Q: Where does COMT stand, in terms of schizophrenia, now?
A: COMT, and in particular the Val/Met polymorphism, has been a really attractive target in schizophrenia research for a long time because we know it plays such an important role in prefrontal dopamine signaling, which many lines of evidence point to being abnormally low or otherwise impaired in schizophrenia. It’s fairly conclusive at this point that the Val allele by itself does not seem to be a risk factor for schizophrenia. Even in studies of working memory in patients and healthy controls—where it might be expected to have a stronger signal just because working memory is more of an endophenotype as opposed to a diagnosis, and might be closer to the level of the gene—regardless, the evidence there has also been inconsistent and suggests weak if any effects of this one polymorphism on working memory performance. Now, very important caveats: first of all, this does not mean that COMT doesn’t play a critically important role in working memory performance, and possibly for risk of schizophrenia, because this is just one polymorphism within the gene. And we now know that there are several polymorphisms in the gene that can be functional and that can affect dopamine signaling either by virtue of the enzyme activity or even the level of the COMT expression. And it remains to be seen whether some of these other variants in COMT, either by themselves or in aggregate, might end up being more of a robust risk factor for either schizophrenia or working memory impairment. However, even that being said, one of the most remarkable findings in imaging genetics, or you can say even neuroimaging in general, is that this one polymorphism has been associated with absolutely consistent effects on brain activation, where the Val allele under normal circumstances is associated with inefficient patterns of prefrontal activation. This has been seen in healthy subjects, in schizophrenia patients, and in siblings of schizophrenia patients. So it really suggests that on the level of brain biology this polymorphism is really doing something important with
prefrontal activation during working memory.

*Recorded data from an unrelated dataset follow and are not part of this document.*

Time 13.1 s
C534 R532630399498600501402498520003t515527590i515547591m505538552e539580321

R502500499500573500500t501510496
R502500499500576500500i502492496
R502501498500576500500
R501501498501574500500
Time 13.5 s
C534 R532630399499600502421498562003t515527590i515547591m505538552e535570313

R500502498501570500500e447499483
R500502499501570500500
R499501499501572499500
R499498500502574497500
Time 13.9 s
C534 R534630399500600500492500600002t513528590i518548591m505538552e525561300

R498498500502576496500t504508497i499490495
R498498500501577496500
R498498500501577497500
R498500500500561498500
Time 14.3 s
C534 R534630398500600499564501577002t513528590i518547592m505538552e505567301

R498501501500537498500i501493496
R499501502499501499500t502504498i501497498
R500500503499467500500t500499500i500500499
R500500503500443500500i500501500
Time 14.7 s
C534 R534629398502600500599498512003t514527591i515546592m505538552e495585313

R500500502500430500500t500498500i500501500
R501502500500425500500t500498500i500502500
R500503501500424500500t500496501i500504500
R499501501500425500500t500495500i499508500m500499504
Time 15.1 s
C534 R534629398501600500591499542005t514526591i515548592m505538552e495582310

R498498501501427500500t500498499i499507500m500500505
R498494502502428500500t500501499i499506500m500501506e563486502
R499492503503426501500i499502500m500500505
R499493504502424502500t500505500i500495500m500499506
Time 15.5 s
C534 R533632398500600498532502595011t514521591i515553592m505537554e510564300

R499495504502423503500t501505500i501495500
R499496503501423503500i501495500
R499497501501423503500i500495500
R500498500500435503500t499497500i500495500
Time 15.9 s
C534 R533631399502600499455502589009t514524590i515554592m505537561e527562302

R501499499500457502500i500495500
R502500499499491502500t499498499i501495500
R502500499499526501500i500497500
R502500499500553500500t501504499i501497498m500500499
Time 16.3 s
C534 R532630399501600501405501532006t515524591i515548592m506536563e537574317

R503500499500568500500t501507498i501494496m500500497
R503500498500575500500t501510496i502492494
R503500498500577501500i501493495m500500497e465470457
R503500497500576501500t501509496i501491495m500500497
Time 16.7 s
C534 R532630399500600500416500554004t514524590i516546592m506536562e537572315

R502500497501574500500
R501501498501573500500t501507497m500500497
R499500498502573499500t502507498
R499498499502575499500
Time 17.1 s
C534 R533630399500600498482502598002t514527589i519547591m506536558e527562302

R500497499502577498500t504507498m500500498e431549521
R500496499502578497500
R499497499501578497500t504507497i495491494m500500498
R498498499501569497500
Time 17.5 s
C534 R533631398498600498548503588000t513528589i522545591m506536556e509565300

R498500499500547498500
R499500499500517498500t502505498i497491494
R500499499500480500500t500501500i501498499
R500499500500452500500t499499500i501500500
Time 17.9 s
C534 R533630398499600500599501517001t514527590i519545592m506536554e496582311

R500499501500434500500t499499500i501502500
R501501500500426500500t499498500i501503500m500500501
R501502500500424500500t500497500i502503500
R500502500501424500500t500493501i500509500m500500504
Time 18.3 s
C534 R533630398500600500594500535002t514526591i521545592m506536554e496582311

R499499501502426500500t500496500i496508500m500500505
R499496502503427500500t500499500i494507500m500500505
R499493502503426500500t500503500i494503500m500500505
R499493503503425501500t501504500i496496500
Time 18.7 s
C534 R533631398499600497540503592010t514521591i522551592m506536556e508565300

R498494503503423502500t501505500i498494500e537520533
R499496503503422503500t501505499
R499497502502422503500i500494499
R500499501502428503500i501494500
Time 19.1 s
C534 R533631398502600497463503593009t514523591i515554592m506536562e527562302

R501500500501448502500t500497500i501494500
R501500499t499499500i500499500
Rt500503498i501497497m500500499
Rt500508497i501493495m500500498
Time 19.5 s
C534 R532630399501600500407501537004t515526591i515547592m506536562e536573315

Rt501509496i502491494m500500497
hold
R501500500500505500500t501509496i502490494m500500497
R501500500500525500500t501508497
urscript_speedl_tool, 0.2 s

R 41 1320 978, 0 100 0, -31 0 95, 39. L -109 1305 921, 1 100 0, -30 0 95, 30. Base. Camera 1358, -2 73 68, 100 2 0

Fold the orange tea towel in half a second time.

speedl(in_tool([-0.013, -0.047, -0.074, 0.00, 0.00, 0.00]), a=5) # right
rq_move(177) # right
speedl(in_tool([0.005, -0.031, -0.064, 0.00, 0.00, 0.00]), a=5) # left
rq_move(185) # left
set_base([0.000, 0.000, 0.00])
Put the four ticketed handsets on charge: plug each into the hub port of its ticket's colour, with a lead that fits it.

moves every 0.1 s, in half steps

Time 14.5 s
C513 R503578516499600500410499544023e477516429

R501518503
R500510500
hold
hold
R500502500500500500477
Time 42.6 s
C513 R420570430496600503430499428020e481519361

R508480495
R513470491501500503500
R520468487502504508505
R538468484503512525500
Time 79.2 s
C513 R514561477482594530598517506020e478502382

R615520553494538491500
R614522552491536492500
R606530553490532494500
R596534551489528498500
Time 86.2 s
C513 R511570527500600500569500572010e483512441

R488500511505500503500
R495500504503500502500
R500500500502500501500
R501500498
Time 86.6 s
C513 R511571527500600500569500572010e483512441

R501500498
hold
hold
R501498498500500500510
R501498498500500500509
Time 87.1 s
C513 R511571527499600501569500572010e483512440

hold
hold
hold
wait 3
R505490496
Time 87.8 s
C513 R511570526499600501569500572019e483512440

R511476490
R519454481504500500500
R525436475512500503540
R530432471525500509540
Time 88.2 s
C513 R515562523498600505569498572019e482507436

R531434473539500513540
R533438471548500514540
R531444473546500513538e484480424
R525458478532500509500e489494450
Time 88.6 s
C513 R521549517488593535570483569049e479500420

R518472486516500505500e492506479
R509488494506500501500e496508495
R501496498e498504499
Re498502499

Q: Can you define "inefficient"?
A: That’s a good question, and it’s actually important because it speaks to the fact that most of these COMT imaging studies use the N-back test, which is a working memory test I’m not sure you’re familiar with. And what has been seen fairly consistently is for the same level of performance—meaning accuracy on the task—individuals who have the Val allele need to activate more of the prefrontal cortex. So that’s what has led to this inefficiency model of prefrontal activation.
Now this idea differs, and in some very important ways, from the task that we use in our study, which is another working memory test, but what we were looking at was the recruitment of the prefrontal cortex in response to increasing working memory loads. And the reason increased activity as opposed to decreased activity at the same level of performance is considered beneficial in our study is that previous studies by Dara Manoach and others showed that in schizophrenia patients, those who are able to activate more dorsolateral prefrontal cortex, are able to perform better on a test. Overall, this points to the importance of considering
prefrontal activation within the context of task that is being used in the study.
Q: You said that the Val polymorphism has effects on brain activation. How consistently has that been found in both schizophrenia and normal subjects?
A: Pretty much every study has shown the same thing. Exceptions have been under circumstances where other factors may be influencing prefrontal dopamine signaling. As we know from basic studies of primates and other human studies, basically the relationship between prefrontal dopamine signaling and how well the prefrontal cortex is functioning is not linear: it’s shaped like an inverted U.
So in general, schizophrenia patients are more on the left low dopamine side of the inverted U, whereas healthy controls are well to the apex, at that point of optimal function. However—and this is a very nice paper from Mattay and colleagues in Danny Weinberger's group a couple of years ago—if you give healthy subjects amphetamine, which increases availability of dopamine, what happens is that the Val allele carriers or Val/Val subjects improve, whereas Met/Met individuals get worse. And the idea behind that is that with the amphetamine, the Met/Met subjects get shifted to the right side of the inverted U curve, and therefore begin to show less optimal patterns of reactivation.
But that finding is not really inconsistent with the other COMT findings; it actually demonstrates the validity, at least the face validity of COMT findings with respect to this known inverted U model. So really every imaging paper that I can think of that’s used the N-back with COMT has demonstrated the same things, which are findings which are absolutely consistent with the inverted U. And this is in contrast to those behavioral studies and to these association studies that have been inconsistent. The best explanation that we have at this point is that with brain imaging, we're measuring something that is more closely downstream to the level of a gene, so its signal is essentially stronger. And by looking at either performance on a task or things like schizophrenia diagnosis, they may be so far downstream of COMT gene effects that we’re not really getting a consistent signal.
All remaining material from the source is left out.